We were silent a moment. Finally, he spoke to me.

"You think I need a soul mate?" The question seemed half-mocking, and I wondered if he thought my belief in the yula was silly and childish.

"Well…" I said, trying to make up for my imprudence. "I think everyone needs their yula to be happy. Without them, we are only half a person."

Robin turned to me and I eagerly awaited him to speak those words I had longed to hear. But he said nothing and to my extreme surprise, I spoke them first!

"Sometimes, I think I have found my yula…" I was startled at the words that had slipped out of my mouth so easily. It must have been the hypnotic quality of Robin's gaze, mysterious behind that dark mask.

He merely blinked, unaltered.

"Really?" he said, intrigued. "That's great for you. It must be why you're so happy all the time."

I grinned, believing as he did that the reason I was happy was him.

"Who is it?" he asked with genuine curiosity. I was stunned. I had thought it had been apparent.

"W-w-well…" I stuttered, losing my footing and suddenly becoming very warm. I looked up at him, flushing and sheepish. "Y-you, Robin." I said.

He tried to remain impassive, but I distinctly heard the small, sharp intake of breath he took at my words.

"Oh," he said simply. This was a bad idea. I had caught him completely unaware. Bad, bad, bad, bad—

"I'm sorry…" he said, looking away from me and closing his eyes. I wanted to cry. I knew that this was the climactic moment dear Eponine never had the courage to face with Marius. Where she confesses her love and he turns her away.

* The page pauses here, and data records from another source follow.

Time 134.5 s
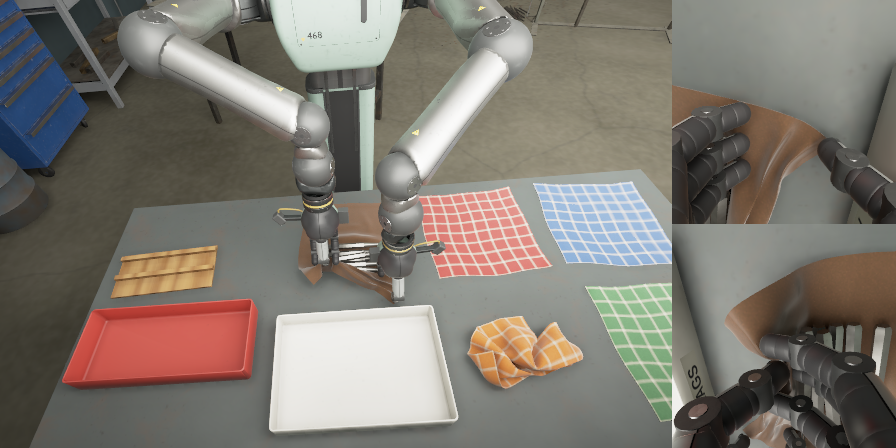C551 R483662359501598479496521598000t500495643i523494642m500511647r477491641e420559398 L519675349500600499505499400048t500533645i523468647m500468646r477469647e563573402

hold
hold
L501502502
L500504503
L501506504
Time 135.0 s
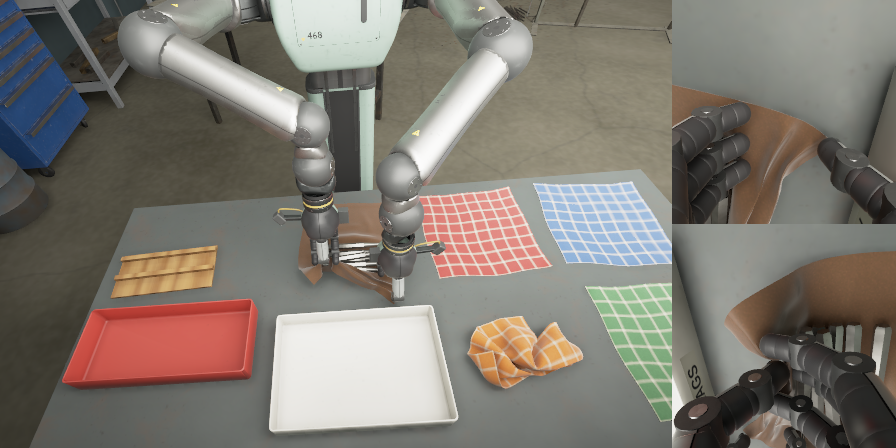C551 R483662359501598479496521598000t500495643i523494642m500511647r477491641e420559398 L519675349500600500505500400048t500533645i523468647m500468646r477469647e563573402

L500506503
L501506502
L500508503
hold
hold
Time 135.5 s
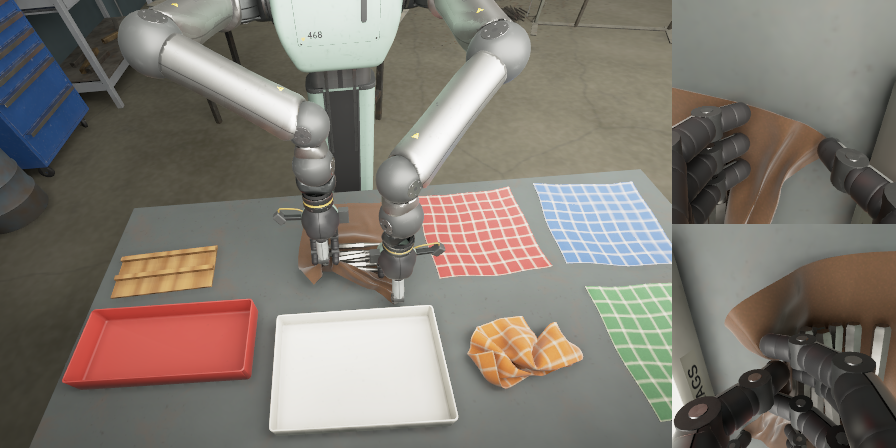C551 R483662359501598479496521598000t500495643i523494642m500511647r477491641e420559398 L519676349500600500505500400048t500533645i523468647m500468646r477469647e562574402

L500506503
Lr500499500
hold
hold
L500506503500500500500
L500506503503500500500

He looked at me again and bit his lip, as if considering something.

It started to rain, quite hard, but I barely noticed. My attention was focused on him. I was caught between inhale and exhale, waiting patiently for his next words, whatever they may be. I felt like I would be holding my breath for eternity.

"Star…" he said, his eyes confused and indecisive. "I don't know how to tell you this…"

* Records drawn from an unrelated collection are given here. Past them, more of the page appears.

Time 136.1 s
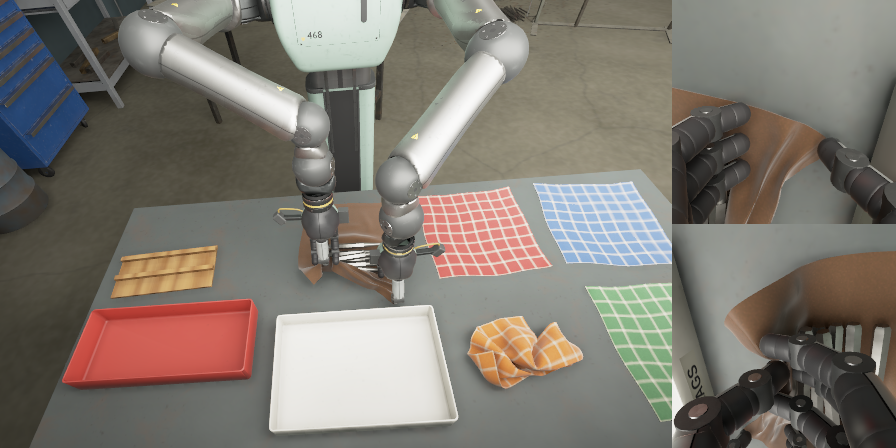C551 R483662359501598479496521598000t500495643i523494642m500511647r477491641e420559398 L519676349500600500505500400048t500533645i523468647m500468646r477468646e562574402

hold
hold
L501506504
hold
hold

No more. I could stand no more.

"I'm sorry for inconveniencing you, Robin," I said, my voice shaking. I must have been a sight. My hair dripping with water and my eyes glistening. In vain, I blamed my trembling on the cold rain.

"Starfire…" Robin said again, but now when he spoke my name, the word was like poison.

"Say no more," I said. "It is late, and I must retire to bed." I turned my back to him then. I could not stand the sight of his glorious visage any longer. I quickly made my way inside and slumped against the door.

"Don't you fret, Robin," I muttered to myself, tears streaking down my cheeks. "I don't feel any pain. A little fall of rain can hardly hurt me now…"

I was Eponine. Every single part of me longed to be part of him. And yet he continued to underestimate me.

Perhaps one day, I shall show him what he constantly overlooks.